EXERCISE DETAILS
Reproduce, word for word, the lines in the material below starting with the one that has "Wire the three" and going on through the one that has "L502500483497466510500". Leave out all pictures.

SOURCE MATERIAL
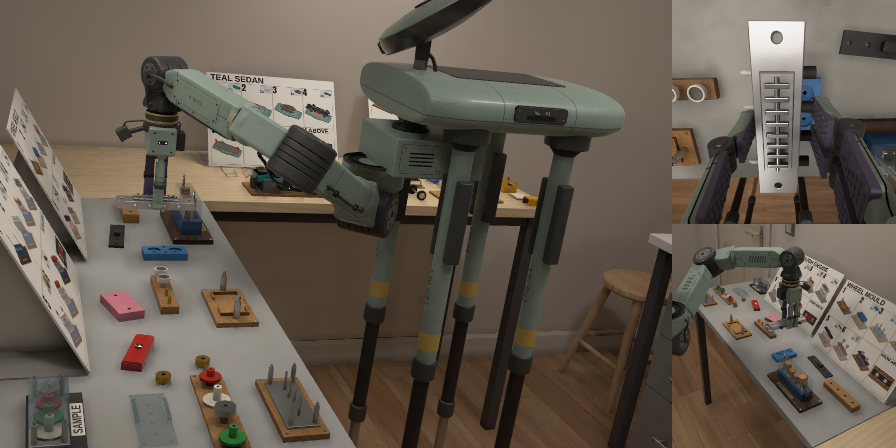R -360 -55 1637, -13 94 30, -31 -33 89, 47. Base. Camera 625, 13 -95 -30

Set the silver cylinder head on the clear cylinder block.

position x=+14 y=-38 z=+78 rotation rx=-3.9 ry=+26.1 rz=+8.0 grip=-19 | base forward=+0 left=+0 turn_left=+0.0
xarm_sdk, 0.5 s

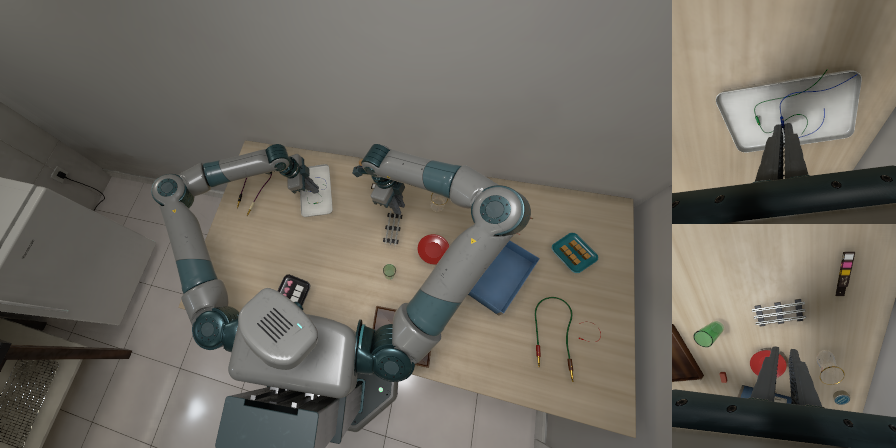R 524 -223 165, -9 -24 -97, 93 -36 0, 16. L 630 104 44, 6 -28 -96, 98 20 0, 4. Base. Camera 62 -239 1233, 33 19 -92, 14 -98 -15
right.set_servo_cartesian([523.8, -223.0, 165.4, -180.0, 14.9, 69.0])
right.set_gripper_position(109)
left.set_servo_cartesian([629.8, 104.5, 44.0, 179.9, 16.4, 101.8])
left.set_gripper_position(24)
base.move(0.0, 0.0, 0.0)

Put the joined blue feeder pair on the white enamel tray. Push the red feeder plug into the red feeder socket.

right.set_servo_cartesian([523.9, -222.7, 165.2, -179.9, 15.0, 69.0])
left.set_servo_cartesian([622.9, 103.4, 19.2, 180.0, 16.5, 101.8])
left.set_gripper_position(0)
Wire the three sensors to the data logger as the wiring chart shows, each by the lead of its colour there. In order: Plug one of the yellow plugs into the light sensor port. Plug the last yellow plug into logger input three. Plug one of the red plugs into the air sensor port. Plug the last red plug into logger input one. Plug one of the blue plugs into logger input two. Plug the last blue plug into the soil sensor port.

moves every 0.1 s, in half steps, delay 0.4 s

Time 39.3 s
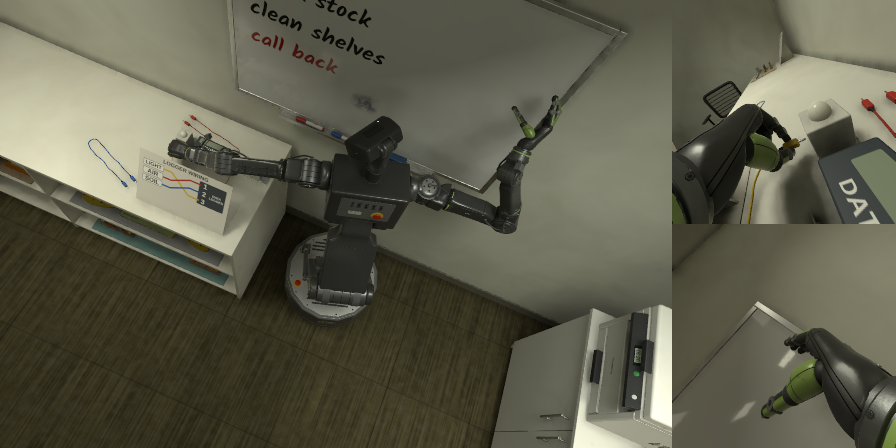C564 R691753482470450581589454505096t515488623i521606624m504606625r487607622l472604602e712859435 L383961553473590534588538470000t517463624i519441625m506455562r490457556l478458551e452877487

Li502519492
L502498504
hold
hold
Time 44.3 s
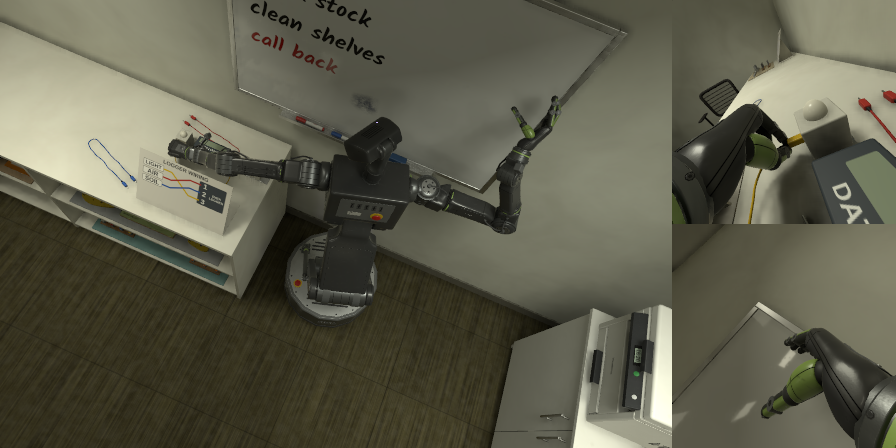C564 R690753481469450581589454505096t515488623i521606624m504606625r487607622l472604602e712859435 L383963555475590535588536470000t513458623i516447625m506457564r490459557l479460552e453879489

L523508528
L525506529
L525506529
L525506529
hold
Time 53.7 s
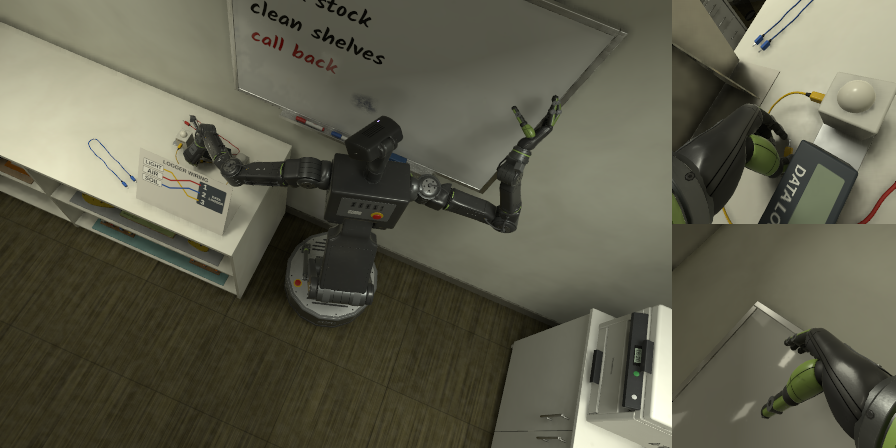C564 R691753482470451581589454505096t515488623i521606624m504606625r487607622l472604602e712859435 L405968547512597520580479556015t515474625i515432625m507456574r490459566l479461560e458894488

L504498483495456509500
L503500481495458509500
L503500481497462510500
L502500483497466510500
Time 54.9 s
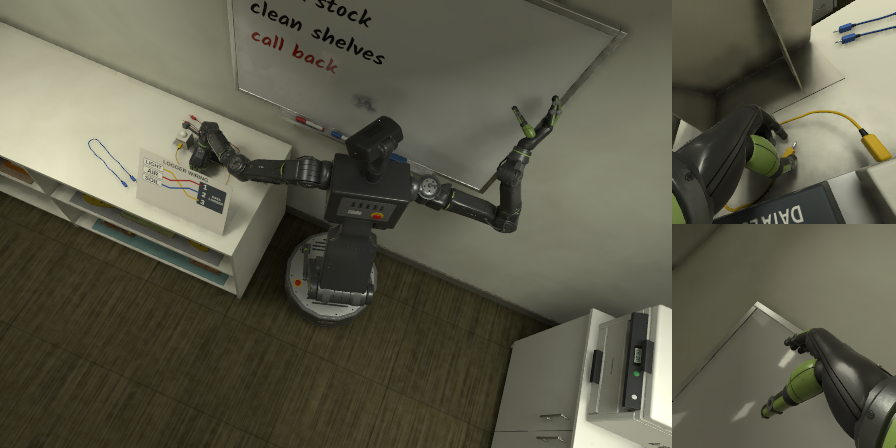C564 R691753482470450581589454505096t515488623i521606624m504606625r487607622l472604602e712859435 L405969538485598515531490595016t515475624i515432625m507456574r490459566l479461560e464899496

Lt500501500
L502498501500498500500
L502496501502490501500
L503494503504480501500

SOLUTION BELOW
Wire the three sensors to the data logger as the wiring chart shows, each by the lead of its colour there. In order: Plug one of the yellow plugs into the light sensor port. Plug the last yellow plug into logger input three. Plug one of the red plugs into the air sensor port. Plug the last red plug into logger input one. Plug one of the blue plugs into logger input two. Plug the last blue plug into the soil sensor port.

moves every 0.1 s, in half steps, delay 0.4 s

Time 39.3 s
C564 R691753482470450581589454505096t515488623i521606624m504606625r487607622l472604602e712859435 L383961553473590534588538470000t517463624i519441625m506455562r490457556l478458551e452877487

Li502519492
L502498504
hold
hold
Time 44.3 s
C564 R690753481469450581589454505096t515488623i521606624m504606625r487607622l472604602e712859435 L383963555475590535588536470000t513458623i516447625m506457564r490459557l479460552e453879489

L523508528
L525506529
L525506529
L525506529
hold
Time 53.7 s
C564 R691753482470451581589454505096t515488623i521606624m504606625r487607622l472604602e712859435 L405968547512597520580479556015t515474625i515432625m507456574r490459566l479461560e458894488

L504498483495456509500
L503500481495458509500
L503500481497462510500
L502500483497466510500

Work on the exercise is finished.